L.A. and her boyfriend both shook their heads.

“Over by the McDonald's on Clinton,” I lied. He smiled at me with all those straight teeth and the gold letter
D
glittering. He was the best-looking man I'd ever seen.

“You don't got no clothes.”

It was true. “L.A. is the same size as I am,” I lied again, glancing at him for the smile. L.A. was taller and more curvy. Janelle would never know.

“Her mother going to get you to school?” The way she spoke, I could almost smell the alcohol.

“Yeah.” Even though I didn't need anybody to get me to school, because I liked school.

“All right,” Janelle said. “Come on home in a couple days.”

I gave the phone back to him, trying to pretend I didn't care that Janelle didn't even ask to speak to any mother. Trying not to worry about whether L.A. would lend me clothes and if so, how foolish I might look in them.

“You know how to cook?” he asked me as he tapped off the phone.

“I can do some.”

“You going to help L.A.,” he said. “We having company tonight.”

We roasted a chicken and made rice and green beans.

“That back burner gets stuck on.” L.A. showed me. “You got to keep a eye on it.”

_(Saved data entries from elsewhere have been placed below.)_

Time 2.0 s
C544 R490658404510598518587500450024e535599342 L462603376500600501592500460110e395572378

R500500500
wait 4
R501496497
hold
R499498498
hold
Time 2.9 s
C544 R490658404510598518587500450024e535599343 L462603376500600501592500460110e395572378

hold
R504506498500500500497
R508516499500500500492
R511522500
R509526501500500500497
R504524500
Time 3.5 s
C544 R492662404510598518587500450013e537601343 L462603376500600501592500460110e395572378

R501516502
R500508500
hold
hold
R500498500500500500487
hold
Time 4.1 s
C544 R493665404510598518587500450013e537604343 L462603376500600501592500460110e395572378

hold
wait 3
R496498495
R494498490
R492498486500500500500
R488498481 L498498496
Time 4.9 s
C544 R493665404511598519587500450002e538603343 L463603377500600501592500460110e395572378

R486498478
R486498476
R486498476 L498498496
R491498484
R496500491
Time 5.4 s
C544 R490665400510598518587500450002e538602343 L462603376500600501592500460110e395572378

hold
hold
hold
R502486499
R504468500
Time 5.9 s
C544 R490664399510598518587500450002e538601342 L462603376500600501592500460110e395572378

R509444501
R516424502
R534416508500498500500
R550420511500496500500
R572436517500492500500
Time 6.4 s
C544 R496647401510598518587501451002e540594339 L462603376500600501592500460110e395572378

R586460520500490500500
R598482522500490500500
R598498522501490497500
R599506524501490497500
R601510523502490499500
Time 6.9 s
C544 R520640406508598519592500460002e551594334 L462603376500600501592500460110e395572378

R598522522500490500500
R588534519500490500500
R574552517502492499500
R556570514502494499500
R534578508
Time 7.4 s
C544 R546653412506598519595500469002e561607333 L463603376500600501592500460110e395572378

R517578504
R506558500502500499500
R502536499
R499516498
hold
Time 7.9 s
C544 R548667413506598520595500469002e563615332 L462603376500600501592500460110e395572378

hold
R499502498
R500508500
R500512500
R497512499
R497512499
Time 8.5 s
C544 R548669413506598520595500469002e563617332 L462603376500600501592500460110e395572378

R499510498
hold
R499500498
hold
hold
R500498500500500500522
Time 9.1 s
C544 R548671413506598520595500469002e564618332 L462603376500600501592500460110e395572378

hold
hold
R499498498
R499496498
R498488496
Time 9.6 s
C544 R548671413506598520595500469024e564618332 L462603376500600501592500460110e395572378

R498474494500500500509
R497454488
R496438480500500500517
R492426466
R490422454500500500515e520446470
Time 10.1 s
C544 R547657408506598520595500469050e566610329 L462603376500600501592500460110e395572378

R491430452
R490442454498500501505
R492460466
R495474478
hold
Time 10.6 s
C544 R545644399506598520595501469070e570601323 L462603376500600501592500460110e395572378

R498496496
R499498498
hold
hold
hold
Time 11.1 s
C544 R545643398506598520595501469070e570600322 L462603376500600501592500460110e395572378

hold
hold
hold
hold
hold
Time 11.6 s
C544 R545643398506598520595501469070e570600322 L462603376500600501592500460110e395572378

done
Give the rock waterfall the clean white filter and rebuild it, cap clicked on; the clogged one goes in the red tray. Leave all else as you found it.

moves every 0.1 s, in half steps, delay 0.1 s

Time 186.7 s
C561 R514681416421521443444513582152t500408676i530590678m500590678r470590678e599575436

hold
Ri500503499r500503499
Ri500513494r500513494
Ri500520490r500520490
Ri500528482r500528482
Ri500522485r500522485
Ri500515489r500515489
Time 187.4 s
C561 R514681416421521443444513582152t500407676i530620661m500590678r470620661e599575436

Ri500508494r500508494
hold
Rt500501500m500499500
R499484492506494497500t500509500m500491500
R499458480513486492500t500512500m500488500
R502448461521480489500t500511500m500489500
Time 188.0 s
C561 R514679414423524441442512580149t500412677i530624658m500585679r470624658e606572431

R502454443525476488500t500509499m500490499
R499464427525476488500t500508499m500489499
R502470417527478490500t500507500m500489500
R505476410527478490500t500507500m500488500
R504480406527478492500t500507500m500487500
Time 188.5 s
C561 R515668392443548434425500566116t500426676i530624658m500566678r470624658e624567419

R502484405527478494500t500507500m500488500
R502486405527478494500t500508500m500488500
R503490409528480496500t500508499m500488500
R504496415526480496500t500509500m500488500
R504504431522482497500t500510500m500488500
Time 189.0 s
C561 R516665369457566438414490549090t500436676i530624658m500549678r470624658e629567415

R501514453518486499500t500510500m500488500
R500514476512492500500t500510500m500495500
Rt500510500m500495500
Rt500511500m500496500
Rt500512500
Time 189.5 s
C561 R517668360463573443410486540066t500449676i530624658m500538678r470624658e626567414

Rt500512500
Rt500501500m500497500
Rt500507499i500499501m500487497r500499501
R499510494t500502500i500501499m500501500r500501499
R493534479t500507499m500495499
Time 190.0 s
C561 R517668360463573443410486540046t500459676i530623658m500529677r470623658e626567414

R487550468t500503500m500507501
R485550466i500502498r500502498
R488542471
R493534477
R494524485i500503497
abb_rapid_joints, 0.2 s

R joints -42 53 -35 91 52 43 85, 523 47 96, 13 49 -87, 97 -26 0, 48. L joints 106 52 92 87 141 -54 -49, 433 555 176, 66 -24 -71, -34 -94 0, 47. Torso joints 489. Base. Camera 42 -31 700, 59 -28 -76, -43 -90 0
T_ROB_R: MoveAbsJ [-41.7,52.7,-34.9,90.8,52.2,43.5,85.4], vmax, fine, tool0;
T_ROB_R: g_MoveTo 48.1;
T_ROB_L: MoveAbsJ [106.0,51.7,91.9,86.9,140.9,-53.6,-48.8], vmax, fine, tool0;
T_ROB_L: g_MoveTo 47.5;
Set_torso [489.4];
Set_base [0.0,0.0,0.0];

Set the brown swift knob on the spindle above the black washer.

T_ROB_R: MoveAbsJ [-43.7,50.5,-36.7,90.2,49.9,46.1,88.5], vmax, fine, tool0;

I did the rice, keeping my eye on the back burner, turning the dial this way and that, until I got the feel of how it was broken but could still be made to work at the same time.

I met Brandy that night. They said she was L.A.'s cousin. I didn't understand how that could be, since she was white. Which was different all on its own. She skipped me serving the beans. I wasn't going to say anything, but Daddy did.

“You forgot Dime,” he told her. She spooned beans onto my plate silently.

Later she took the last of the rice just after Daddy asked if I wanted seconds. I hadn't even answered him yet, but he picked up her plate, tilted it, and used his knife to slide her rice onto mine. I never had a father or an uncle before—Janelle's men moved in and out and she barely let them talk to us kids—so I thought he was doing what fathers and uncles did. Just looking out for me. Taking care of me. I liked that. It felt good.

Chapter Seven

THAT ONE WITH the gold
D
played the girl they call L.A. per
fect,
Sex would explain. Brandy was a good storyteller. She told me L.A.'s story as if she had been right there, watching the whole thing. Sex would know just how to tell it again.
“Her?” D acted like the other female was nothing. “Satin? That there
ain't nobody. She ain't nobody important. Here. Take her sweater. It look better on you. You look like a queen now. What? Nah. She won't care. I bought that sweater. That's mine. Not hers. She leaving soon, anyway. She won't even know it's gone. Turn around now. Whoooo. Beautiful. You look beautiful.” That's what these dudes do. They play the girls like nobody's business. “What? I'm not worried about nothing. Nothing. Just the rent. I'm a little behind, but don't you worry. Help? How you going to help? That's real sweet of you, Beautiful. I'll think about it.”